'I worry about you, Bevvie . . . I worry a LOT!'
She turned, swirls of red hair floating around her face, to see her father staggering toward her down the hallway, wearing the witch's black dress and skull cameo; her father's face hung with doughy, running flesh, his eyes as black as obsidian, his hands clenching and unclenching, his mouth grinning with soupy fervor.

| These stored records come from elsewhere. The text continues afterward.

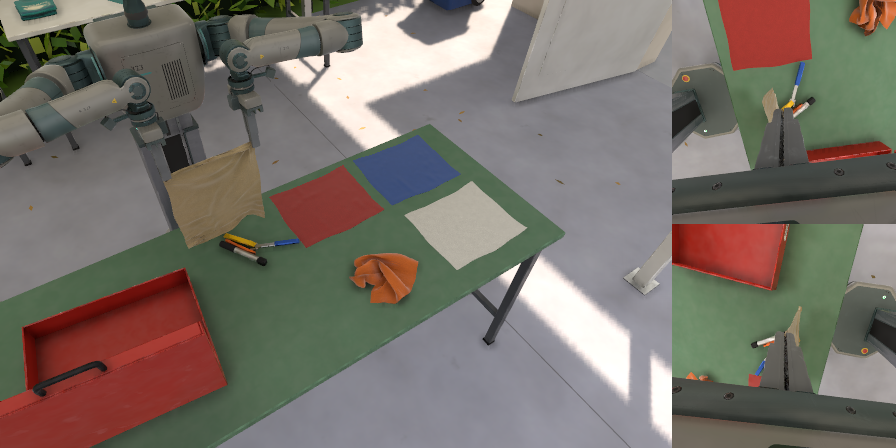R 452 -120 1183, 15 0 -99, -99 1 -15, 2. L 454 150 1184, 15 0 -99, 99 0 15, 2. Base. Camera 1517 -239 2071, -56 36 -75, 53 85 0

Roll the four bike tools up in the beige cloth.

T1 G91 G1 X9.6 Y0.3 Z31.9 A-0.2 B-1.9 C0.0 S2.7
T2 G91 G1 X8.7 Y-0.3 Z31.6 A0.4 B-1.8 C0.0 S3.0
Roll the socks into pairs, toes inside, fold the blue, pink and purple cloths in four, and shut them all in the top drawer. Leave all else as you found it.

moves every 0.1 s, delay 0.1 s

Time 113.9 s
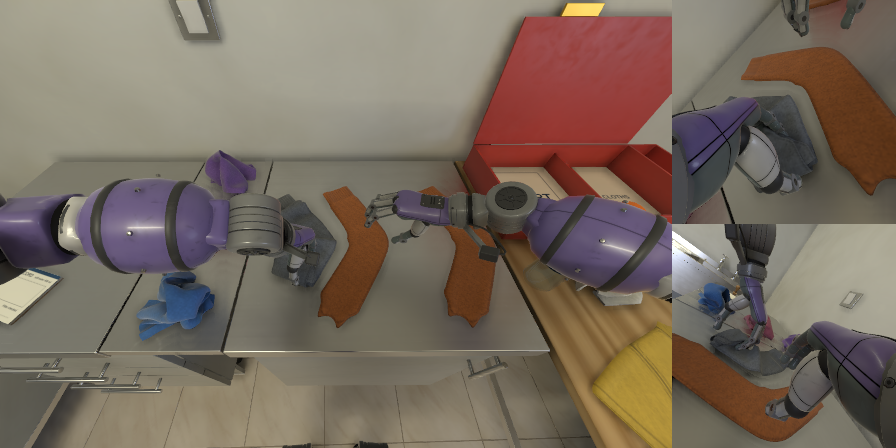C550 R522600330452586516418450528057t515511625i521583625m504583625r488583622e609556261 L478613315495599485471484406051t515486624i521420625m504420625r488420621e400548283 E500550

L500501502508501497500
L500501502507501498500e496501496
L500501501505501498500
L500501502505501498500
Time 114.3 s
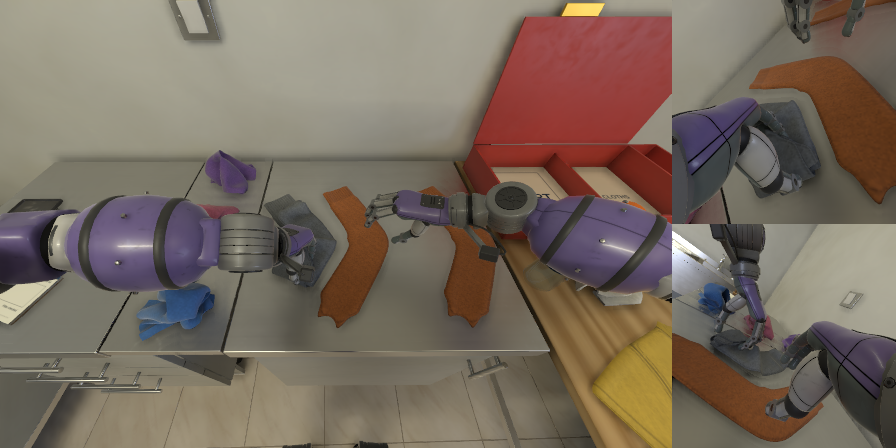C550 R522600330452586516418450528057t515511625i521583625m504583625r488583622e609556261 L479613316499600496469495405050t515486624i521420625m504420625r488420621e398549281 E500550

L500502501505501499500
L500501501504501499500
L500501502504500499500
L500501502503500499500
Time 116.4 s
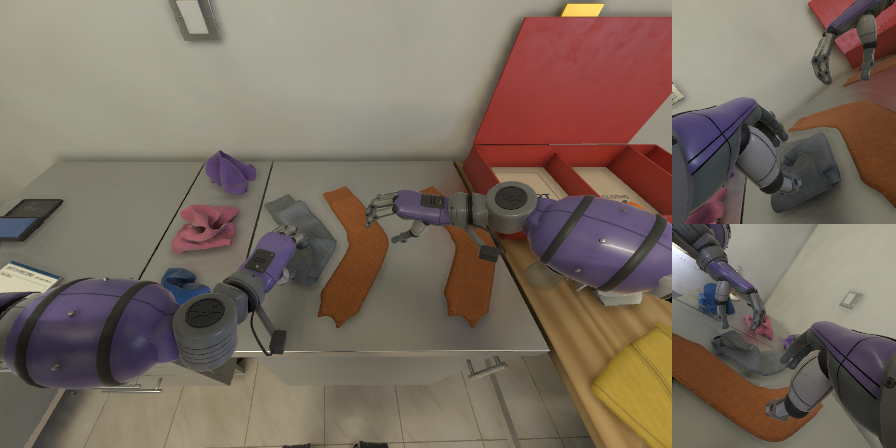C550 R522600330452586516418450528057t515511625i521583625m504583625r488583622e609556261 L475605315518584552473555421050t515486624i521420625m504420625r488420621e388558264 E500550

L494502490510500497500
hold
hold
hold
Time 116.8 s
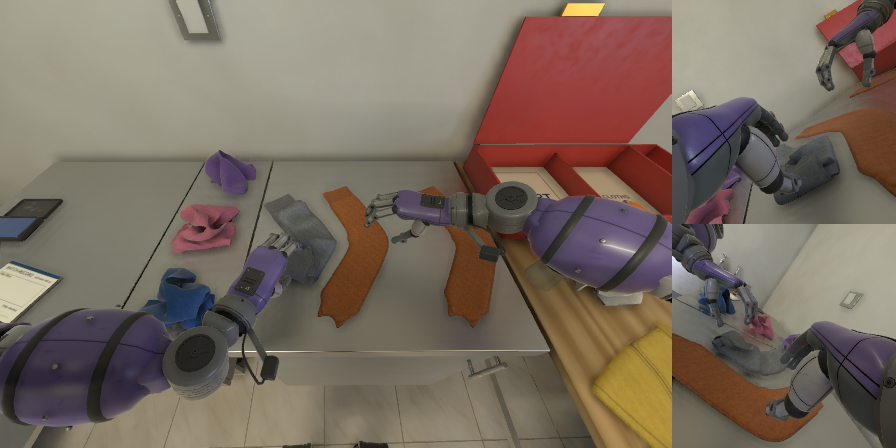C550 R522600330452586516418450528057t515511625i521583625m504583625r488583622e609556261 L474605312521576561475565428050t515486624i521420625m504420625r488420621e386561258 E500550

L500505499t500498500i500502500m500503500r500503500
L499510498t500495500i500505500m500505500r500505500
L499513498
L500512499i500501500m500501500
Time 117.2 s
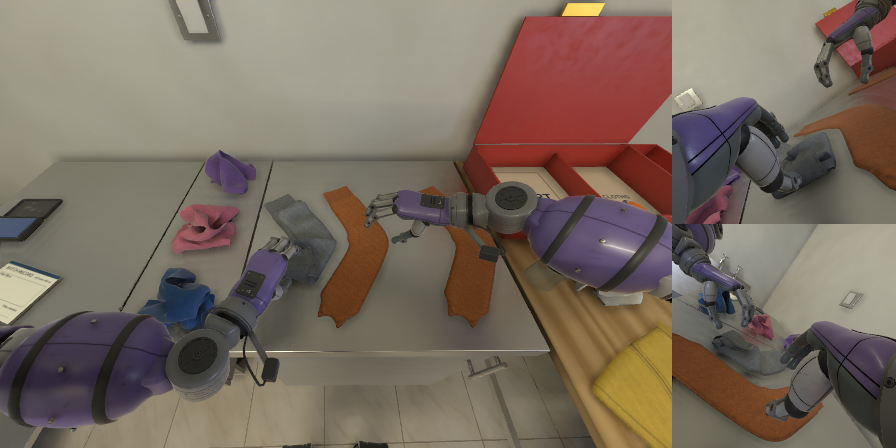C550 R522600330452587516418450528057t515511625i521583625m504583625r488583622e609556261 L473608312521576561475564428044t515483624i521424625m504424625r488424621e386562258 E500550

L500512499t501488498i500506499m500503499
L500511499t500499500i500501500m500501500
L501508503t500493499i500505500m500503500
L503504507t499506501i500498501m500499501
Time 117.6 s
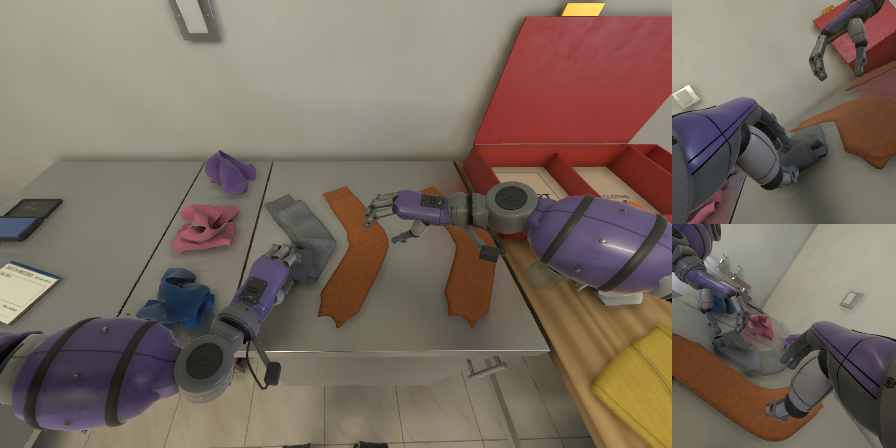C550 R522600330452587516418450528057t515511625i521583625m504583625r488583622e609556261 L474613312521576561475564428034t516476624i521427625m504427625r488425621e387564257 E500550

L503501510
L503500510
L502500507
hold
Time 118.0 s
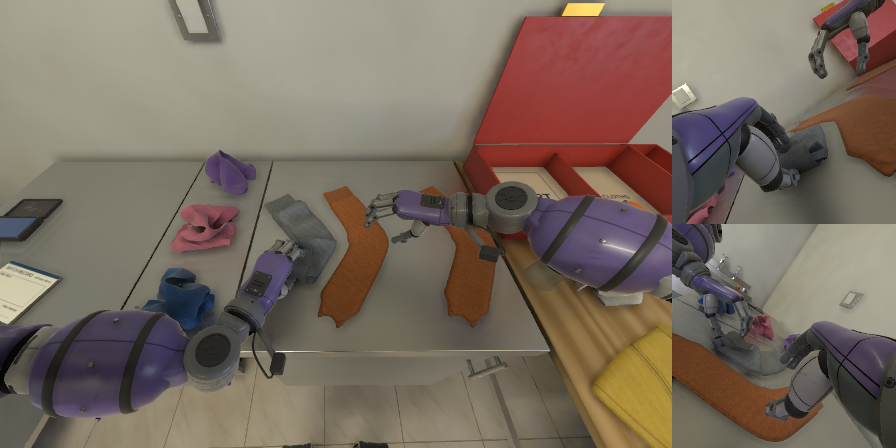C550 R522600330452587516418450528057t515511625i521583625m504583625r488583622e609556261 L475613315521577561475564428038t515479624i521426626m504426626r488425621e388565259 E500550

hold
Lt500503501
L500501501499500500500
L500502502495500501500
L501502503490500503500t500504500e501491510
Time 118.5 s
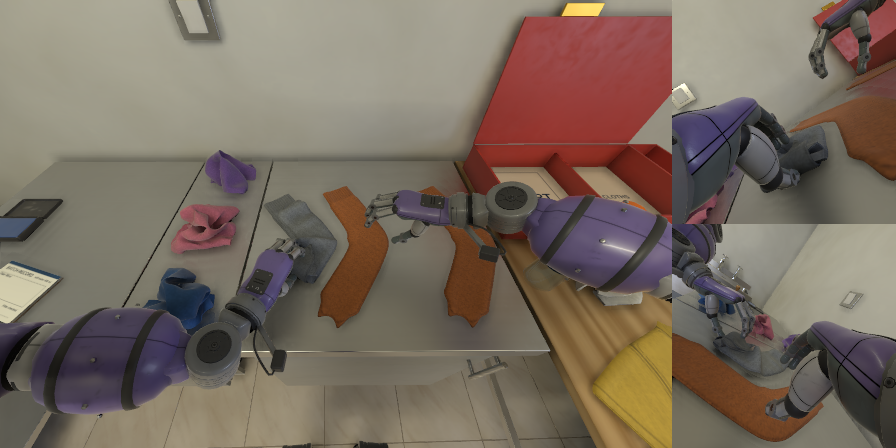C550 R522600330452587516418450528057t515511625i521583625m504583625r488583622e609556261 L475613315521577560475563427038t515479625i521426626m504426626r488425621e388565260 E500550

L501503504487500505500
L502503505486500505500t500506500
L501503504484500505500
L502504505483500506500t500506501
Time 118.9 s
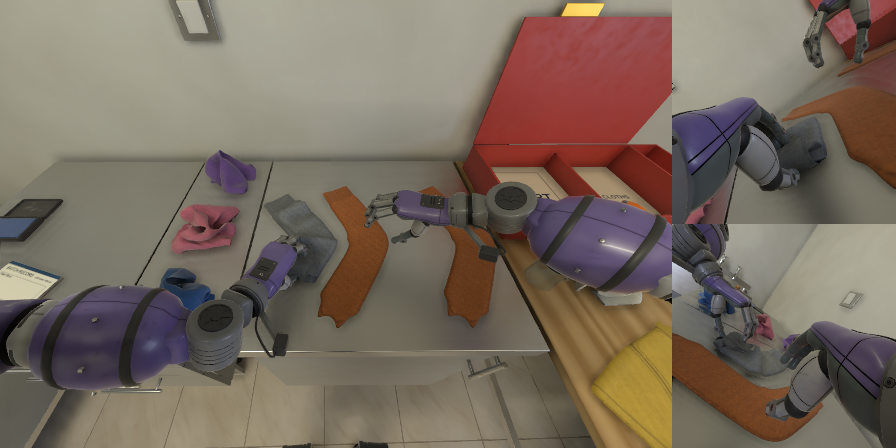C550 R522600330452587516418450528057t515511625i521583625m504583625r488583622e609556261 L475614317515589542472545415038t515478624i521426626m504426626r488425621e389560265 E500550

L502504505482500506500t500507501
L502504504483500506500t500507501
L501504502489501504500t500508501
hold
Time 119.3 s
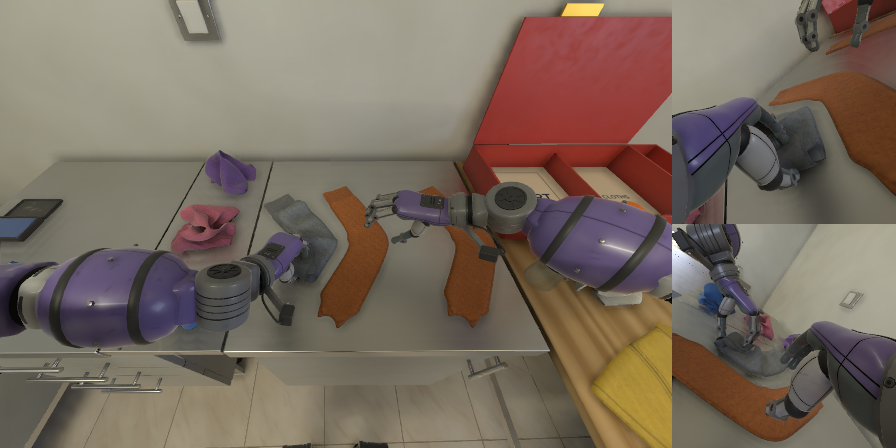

'I beat you because I wanted to FUCK you, Bevvie, that's all I wanted to do, I wanted to FUCK you, I wanted to EAT you, I wanted to eat your PUSSY, I wanted to SUCK your CLIT up between my teeth, YUM-YUM, Bevvie, oooohhhhh, YUMMY IN MY TUMMY, I wanted to put you in the cage . . . and get the oven hot . . . and feel your CUNT . . . your plump CUNT . . . and when it was plump enough to eat . . . to eat . . . EAT . . . '
Screaming, she grasped the sticky doorknob and bolted out onto a porch that was decorated with praline doodads and floored with fudge. Far away, dim, seeming to swim in her vision, she saw cars passing back and forth, and a woman pushing a cartful of groceries back from Costello's.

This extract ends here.